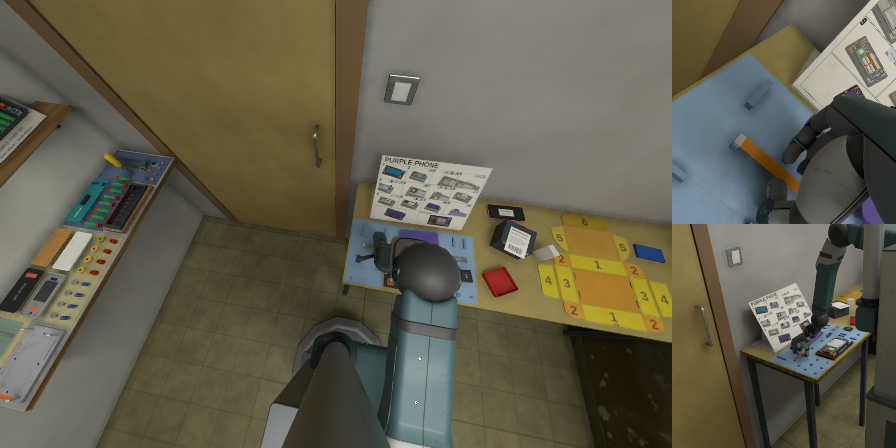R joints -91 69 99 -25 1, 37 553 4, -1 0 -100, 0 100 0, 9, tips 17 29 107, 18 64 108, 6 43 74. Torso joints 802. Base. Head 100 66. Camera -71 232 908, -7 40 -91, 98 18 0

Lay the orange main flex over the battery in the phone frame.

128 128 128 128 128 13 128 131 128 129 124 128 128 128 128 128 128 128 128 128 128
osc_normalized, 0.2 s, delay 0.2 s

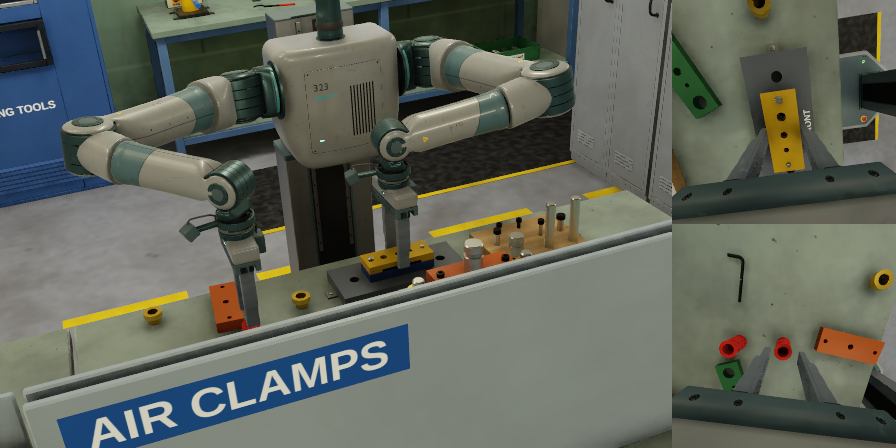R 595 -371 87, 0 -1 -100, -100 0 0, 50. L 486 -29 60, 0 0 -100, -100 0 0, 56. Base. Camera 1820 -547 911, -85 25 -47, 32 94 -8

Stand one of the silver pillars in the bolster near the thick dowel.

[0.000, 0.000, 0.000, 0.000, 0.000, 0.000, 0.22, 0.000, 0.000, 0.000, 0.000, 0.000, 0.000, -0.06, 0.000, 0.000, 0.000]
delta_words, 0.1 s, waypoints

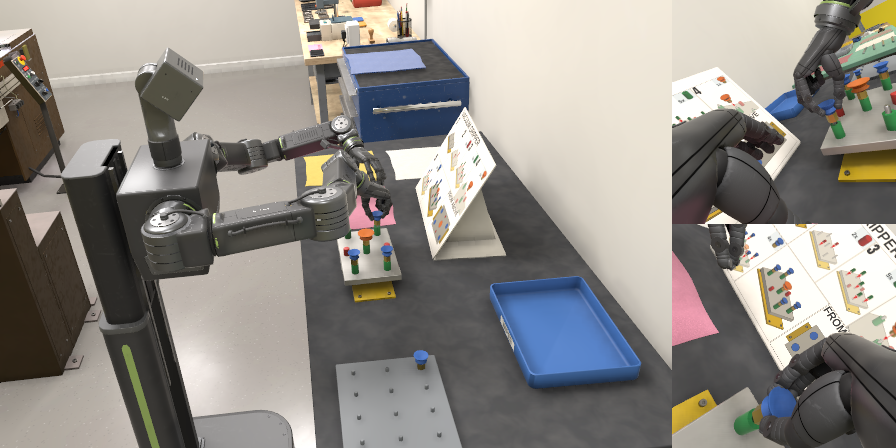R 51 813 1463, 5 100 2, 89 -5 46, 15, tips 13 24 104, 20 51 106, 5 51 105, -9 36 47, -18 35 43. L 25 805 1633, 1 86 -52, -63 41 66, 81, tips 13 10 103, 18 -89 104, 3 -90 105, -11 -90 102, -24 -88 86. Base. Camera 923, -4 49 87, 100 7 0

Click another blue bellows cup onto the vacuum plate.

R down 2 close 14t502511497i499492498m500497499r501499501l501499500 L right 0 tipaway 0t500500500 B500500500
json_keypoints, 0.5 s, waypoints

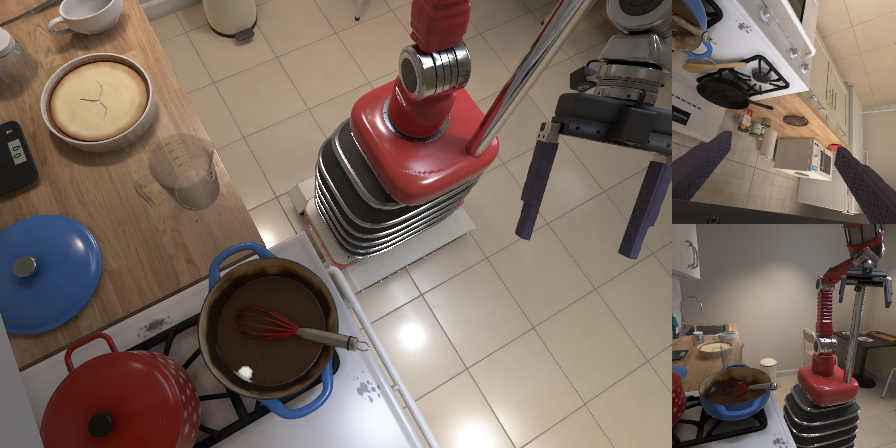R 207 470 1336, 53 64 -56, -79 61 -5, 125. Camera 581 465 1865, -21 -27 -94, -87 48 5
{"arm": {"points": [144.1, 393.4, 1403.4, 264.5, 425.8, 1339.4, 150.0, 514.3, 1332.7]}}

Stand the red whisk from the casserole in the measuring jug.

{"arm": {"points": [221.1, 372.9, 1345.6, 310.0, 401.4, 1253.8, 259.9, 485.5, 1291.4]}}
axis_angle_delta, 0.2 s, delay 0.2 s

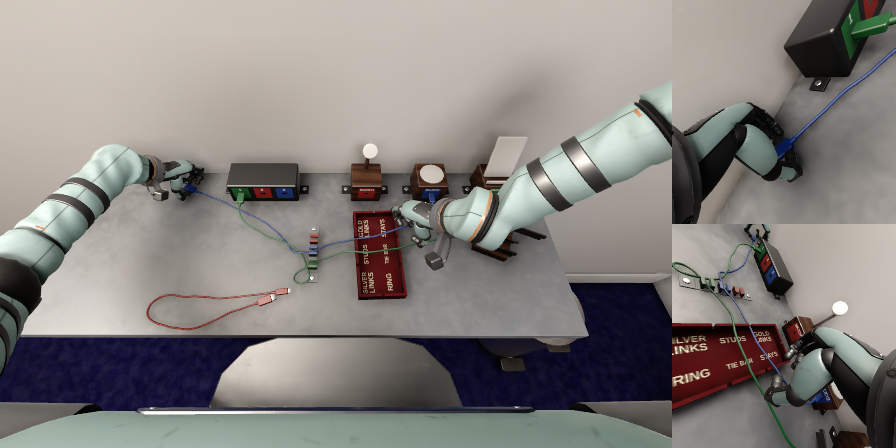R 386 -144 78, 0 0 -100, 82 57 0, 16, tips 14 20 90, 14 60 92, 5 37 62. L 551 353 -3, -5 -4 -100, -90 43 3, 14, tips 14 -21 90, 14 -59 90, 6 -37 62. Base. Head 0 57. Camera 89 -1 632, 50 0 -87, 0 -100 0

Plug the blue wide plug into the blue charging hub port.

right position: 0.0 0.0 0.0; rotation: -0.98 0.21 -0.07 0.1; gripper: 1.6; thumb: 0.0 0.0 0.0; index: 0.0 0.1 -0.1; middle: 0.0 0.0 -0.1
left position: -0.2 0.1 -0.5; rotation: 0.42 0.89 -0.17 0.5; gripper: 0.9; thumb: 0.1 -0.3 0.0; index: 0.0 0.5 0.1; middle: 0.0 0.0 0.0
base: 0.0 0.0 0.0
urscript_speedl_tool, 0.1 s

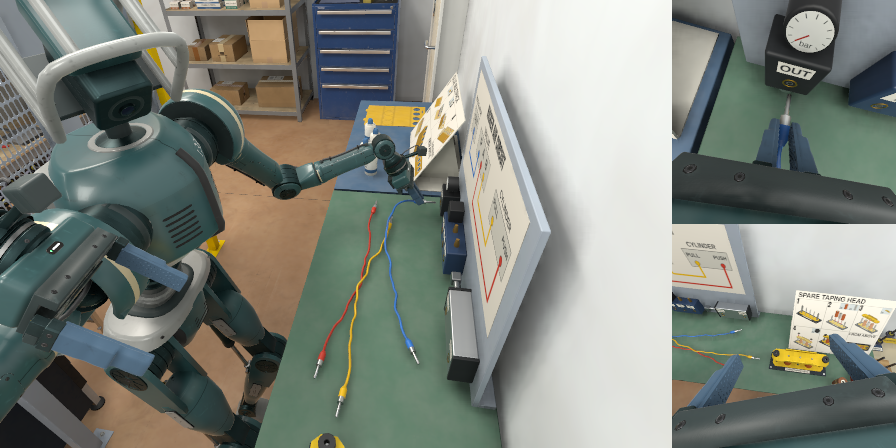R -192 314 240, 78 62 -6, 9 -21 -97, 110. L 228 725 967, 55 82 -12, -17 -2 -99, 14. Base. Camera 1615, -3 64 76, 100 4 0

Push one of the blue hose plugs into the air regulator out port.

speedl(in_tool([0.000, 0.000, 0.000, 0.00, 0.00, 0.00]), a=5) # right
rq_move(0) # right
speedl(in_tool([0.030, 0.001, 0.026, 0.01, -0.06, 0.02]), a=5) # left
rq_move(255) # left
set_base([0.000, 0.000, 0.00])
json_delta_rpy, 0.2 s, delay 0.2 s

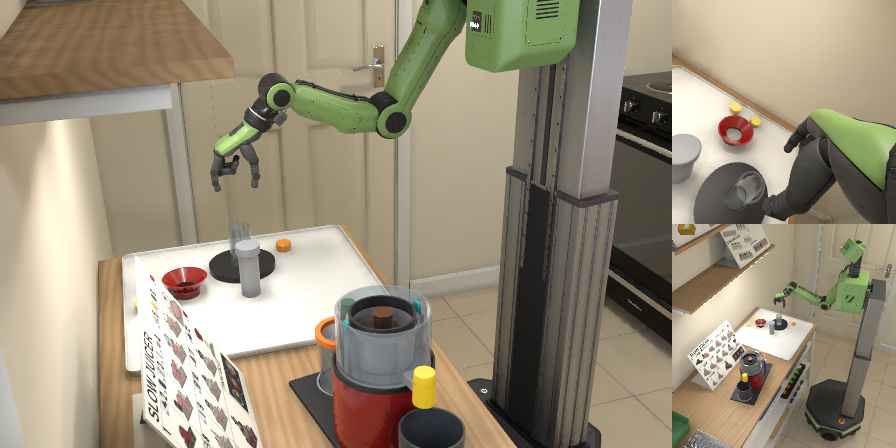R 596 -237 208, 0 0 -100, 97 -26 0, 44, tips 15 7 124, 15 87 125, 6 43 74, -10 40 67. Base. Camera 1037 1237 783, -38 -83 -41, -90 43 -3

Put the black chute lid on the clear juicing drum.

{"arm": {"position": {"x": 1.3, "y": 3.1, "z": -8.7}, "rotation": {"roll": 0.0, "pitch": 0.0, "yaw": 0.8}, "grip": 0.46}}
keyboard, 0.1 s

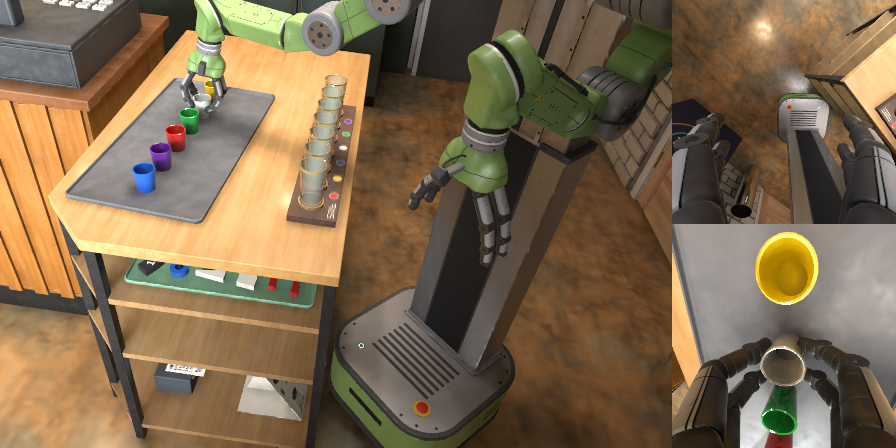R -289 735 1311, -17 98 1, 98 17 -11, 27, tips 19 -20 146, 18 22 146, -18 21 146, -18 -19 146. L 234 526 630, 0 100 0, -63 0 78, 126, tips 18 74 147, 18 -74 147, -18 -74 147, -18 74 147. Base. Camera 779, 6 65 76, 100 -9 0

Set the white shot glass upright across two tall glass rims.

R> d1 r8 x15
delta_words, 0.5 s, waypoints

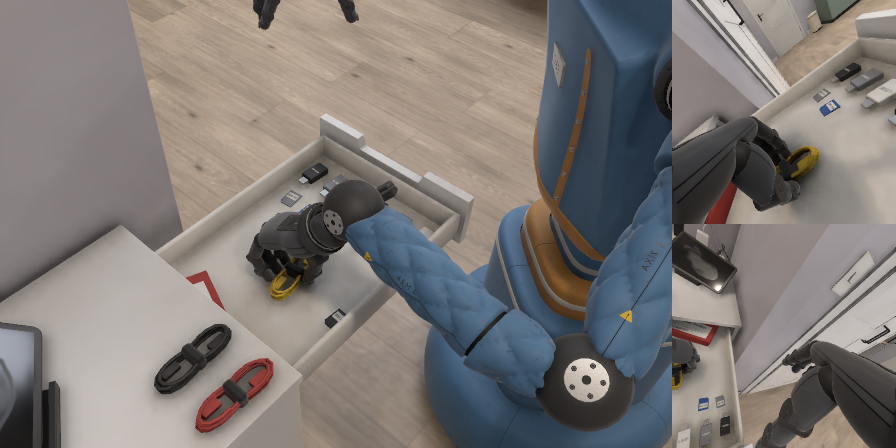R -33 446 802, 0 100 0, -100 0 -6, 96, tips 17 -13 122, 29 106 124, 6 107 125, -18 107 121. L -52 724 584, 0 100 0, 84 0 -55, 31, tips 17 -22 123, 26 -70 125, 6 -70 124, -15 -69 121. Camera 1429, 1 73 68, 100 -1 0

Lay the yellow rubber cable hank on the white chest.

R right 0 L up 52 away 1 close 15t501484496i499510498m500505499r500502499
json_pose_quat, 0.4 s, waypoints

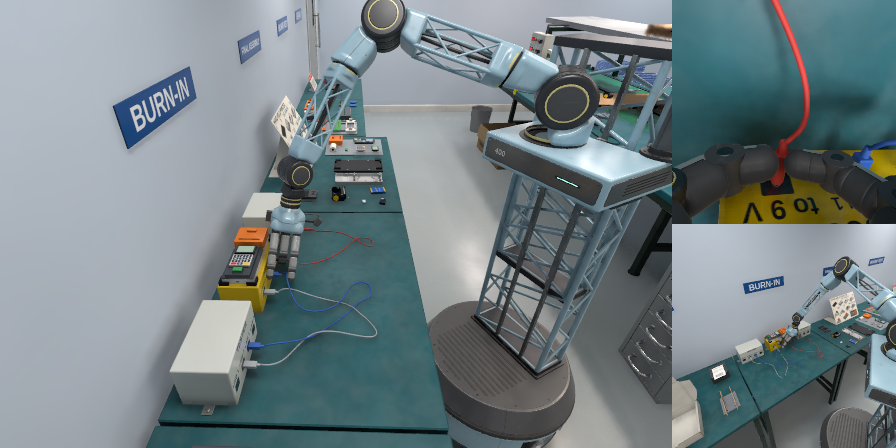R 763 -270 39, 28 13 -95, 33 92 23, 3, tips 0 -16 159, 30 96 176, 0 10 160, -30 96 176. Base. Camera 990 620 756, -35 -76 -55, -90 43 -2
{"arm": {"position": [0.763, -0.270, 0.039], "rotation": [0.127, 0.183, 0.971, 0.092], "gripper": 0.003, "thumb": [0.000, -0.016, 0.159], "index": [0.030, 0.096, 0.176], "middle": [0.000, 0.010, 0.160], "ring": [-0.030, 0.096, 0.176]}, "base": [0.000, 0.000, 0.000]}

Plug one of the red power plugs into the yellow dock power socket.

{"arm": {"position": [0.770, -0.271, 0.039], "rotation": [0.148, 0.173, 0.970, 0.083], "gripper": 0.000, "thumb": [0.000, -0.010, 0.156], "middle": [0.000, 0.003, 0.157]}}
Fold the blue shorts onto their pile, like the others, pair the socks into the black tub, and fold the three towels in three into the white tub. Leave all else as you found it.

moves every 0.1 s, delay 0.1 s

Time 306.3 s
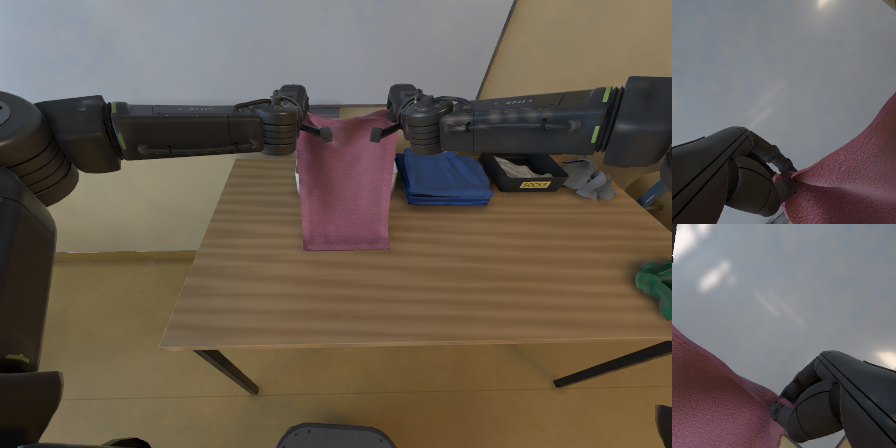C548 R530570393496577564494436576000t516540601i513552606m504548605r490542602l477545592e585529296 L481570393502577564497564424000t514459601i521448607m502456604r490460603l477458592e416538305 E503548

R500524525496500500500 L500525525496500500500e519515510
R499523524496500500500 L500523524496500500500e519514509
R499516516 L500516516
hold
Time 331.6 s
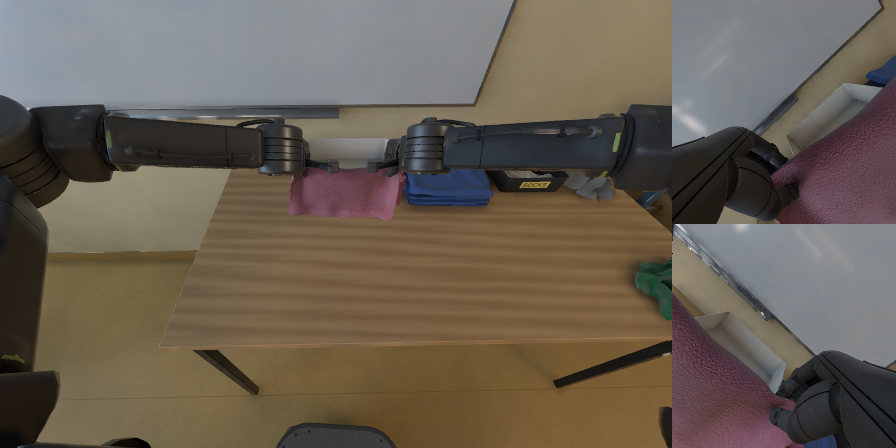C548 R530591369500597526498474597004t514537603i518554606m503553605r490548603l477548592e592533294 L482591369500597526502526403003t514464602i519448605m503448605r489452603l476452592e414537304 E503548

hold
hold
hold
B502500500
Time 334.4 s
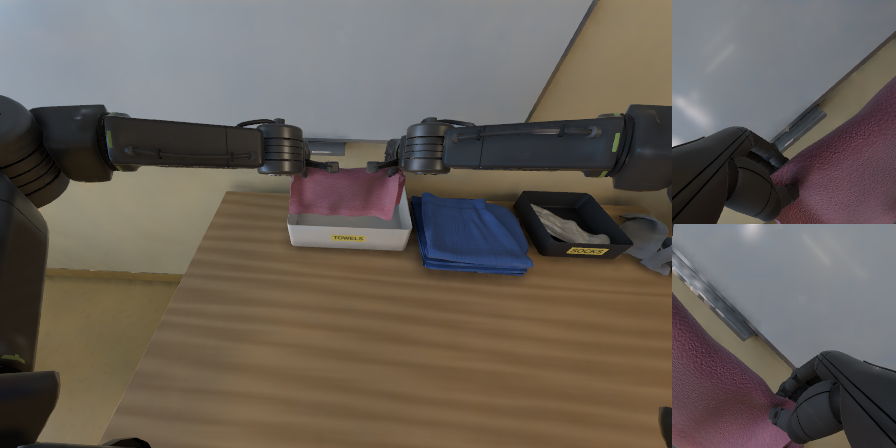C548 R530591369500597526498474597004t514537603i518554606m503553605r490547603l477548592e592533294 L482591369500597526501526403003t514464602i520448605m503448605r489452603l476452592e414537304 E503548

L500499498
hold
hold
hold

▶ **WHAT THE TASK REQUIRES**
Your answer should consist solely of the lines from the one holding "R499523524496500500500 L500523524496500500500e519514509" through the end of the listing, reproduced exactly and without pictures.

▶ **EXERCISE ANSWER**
R499523524496500500500 L500523524496500500500e519514509
R499516516 L500516516
hold
Time 331.6 s
C548 R530591369500597526498474597004t514537603i518554606m503553605r490548603l477548592e592533294 L482591369500597526502526403003t514464602i519448605m503448605r489452603l476452592e414537304 E503548

hold
hold
hold
B502500500
Time 334.4 s
C548 R530591369500597526498474597004t514537603i518554606m503553605r490547603l477548592e592533294 L482591369500597526501526403003t514464602i520448605m503448605r489452603l476452592e414537304 E503548

L500499498
hold
hold
hold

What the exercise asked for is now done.